Irish provinces under pressure to deliver in revamped PRO14
Settled squad best placed of Irish provinces to succeed
The long road to the PRO14 final in Dublin next summer begins this weekend and the winners will clock up more mileage than ever before.
With the prospect of 20,000-mile round trips to the new South African franchises within a clunky conference system, much uncertainty attends European rugby's poor relation as it begins its latest attempt to ratchet up credibility and commercial gains.
Uncertainty reigns, too, amidst so many of the leading contenders, not to mention the bottom feeders who have failed to contribute to the league in recent seasons, with many coaches coming and going, or else dithering about when they may eventually leave.
Some familiar precepts will hold true however.
The season-long clamour for the play-off spots will inevitably sort wheat from so much chaff; the greatest intrigue will be in seeing if the South African Cheetahs can justify some optimistic noises that they can bring more than just a few Rand to the table.
The PRO14 needed their input for commercial reasons and they will hope that investment is matched on the field also; the competition is already lopsided enough and an expansion that leads to contraction could be fatally damaging to its image.
While league chiefs trumpet their fair play and try-scoring statistics, chiefly due to the absence of relegation, the regular disappearance of marquee names for high-profile fixtures - particularly festive Irish derbies - continues to undermine.
For many within the sport, never mind the occasional onlookers from beyond whose hearts and minds organisers hope to capture, interest in the caviar of European and Six Nations is a far tastier prospect than the often dreary bread and butter of weekly league combat.
The last three seasons have demonstrated two incontrovertible truths; teams playing expansive rugby will profit once the hard ground returns in the spring following the winter slog.
And, as Glasgow, Connacht and Scarlets demonstrated, their title successes were back-boned by patient adherence to a long-term strategy in terms of playing style, coaching stability and clever recruitment.
Leinster possess all these qualities and after three win-less seasons, there is an impatience within the capital that they finally justify their status as a big club by actually annexing some silverware.
There are question marks about their Irish rivals with Connacht bedding a new coach, Ulster shifting the coaching chairs for the umpteenth time while Munster, last season's leading domestic lights, seem to have little idea who will be their main man next week, never mind next December.

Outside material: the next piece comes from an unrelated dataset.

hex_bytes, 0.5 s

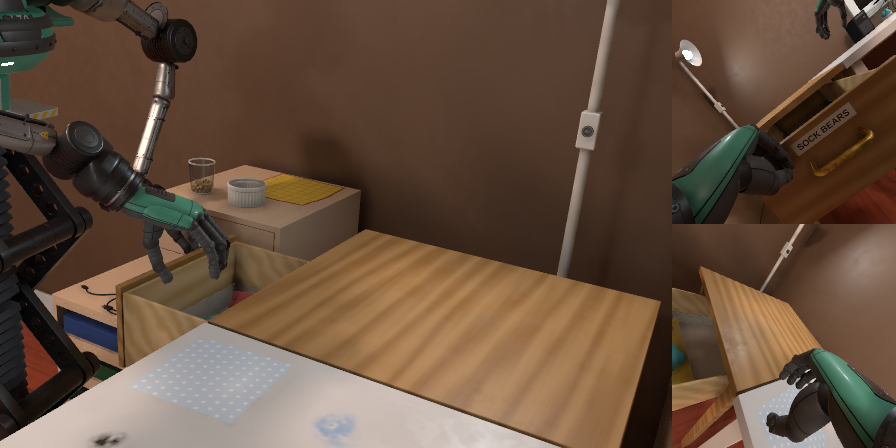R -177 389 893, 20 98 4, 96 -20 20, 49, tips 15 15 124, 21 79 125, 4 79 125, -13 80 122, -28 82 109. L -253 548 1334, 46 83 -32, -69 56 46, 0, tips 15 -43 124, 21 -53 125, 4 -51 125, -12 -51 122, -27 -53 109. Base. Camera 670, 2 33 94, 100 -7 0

Along with Ulster, Munster and Connacht, there are new exciting coaching appointments at both Scottish and Italian clubs.
Peripheral Irish interest alights upon Michael Bradley pitching up at Zebre while Bernard Jackman helms Dragons; both will focus on winning hearts and minds as winning games will be difficult.
The big hitters need to produce a definitive statement of intent this season after slipping up at vital stages of both domestic and European competition last term, when an incoherent game-plan scuppered title chances.
A huge hole in midfield must be filled early on in the piece and the absence of a raft of injured and unavailable internationals, added to an unwieldy double-header in South Africa, will test their early season resolve.
The turmoil that has enveloped them this summer is nothing compared to the tragedy that afflicted them last season; Munster showed then they could overcome unimaginable obstacles so they are intimate with the mental pressures that will exist.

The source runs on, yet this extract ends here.